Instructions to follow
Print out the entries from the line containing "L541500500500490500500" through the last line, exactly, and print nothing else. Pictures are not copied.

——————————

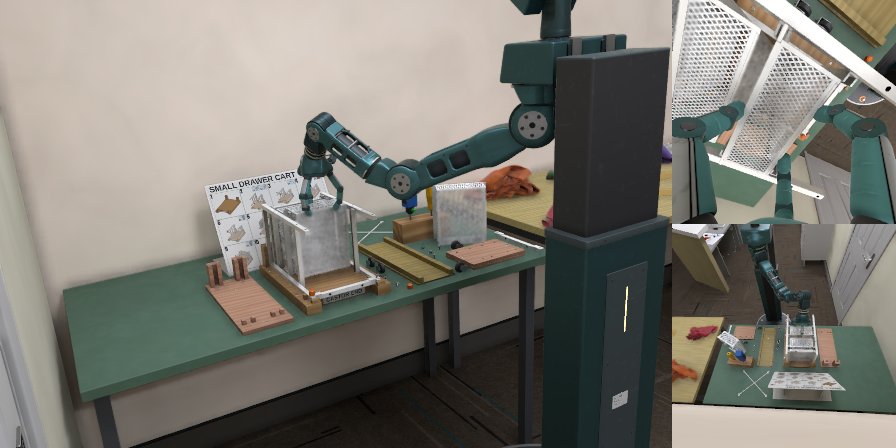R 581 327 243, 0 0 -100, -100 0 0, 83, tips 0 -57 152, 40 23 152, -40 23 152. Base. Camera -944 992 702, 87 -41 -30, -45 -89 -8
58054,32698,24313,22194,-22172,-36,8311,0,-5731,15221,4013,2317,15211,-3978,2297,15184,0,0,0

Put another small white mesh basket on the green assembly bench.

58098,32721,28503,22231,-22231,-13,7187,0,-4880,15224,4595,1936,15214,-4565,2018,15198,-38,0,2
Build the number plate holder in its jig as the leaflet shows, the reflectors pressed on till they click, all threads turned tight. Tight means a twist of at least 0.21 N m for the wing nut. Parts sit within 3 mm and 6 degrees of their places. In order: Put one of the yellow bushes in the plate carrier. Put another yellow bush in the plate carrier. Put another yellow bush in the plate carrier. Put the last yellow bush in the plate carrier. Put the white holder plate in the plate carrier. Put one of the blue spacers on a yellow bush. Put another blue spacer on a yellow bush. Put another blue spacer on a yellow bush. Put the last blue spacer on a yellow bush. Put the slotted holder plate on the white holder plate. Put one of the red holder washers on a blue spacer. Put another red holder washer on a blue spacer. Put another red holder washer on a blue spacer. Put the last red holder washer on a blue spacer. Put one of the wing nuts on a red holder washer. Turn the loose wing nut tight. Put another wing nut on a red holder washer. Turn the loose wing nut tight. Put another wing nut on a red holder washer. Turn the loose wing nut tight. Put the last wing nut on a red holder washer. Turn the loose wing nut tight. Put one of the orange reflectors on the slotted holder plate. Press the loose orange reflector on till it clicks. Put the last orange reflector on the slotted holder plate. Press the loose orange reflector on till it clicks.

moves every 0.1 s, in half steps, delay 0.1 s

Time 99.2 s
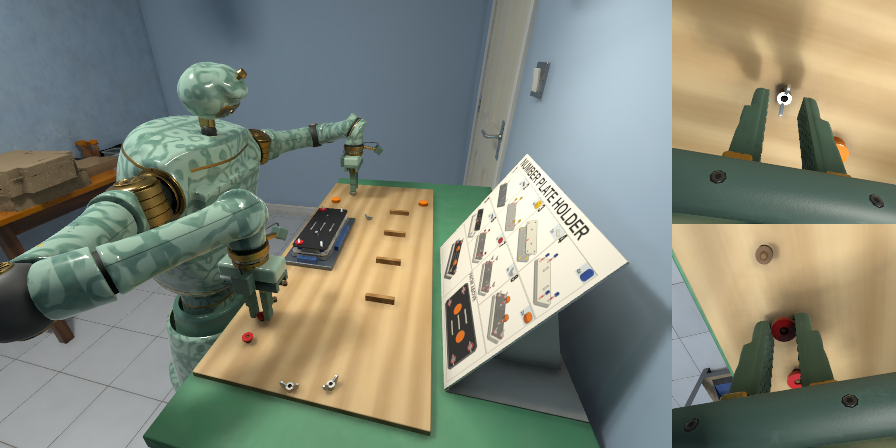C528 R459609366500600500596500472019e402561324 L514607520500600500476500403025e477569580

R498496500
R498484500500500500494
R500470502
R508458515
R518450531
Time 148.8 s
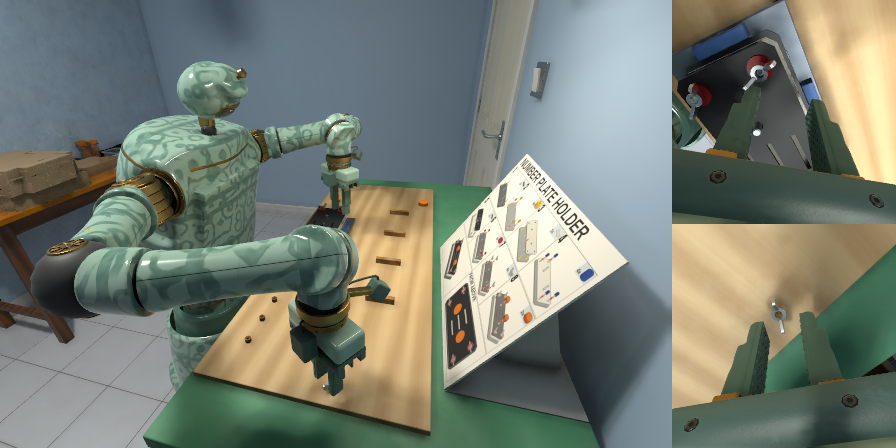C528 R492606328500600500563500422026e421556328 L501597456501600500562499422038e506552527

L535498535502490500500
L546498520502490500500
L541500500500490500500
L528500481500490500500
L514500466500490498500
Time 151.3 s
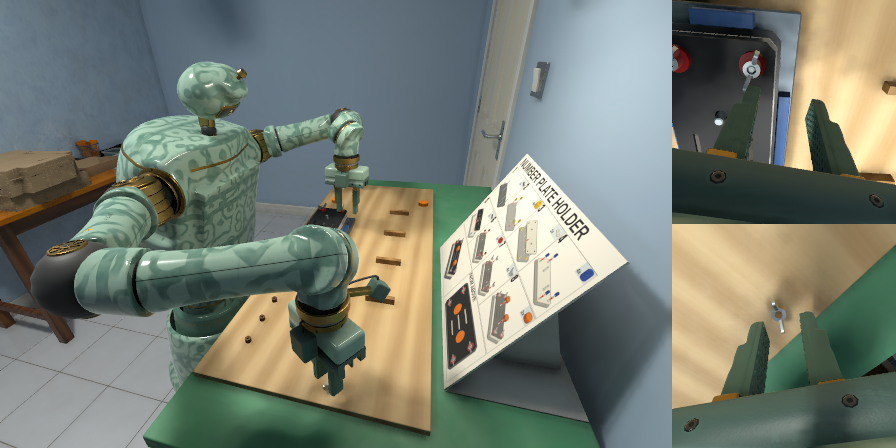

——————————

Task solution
L541500500500490500500
L528500481500490500500
L514500466500490498500
Time 151.3 s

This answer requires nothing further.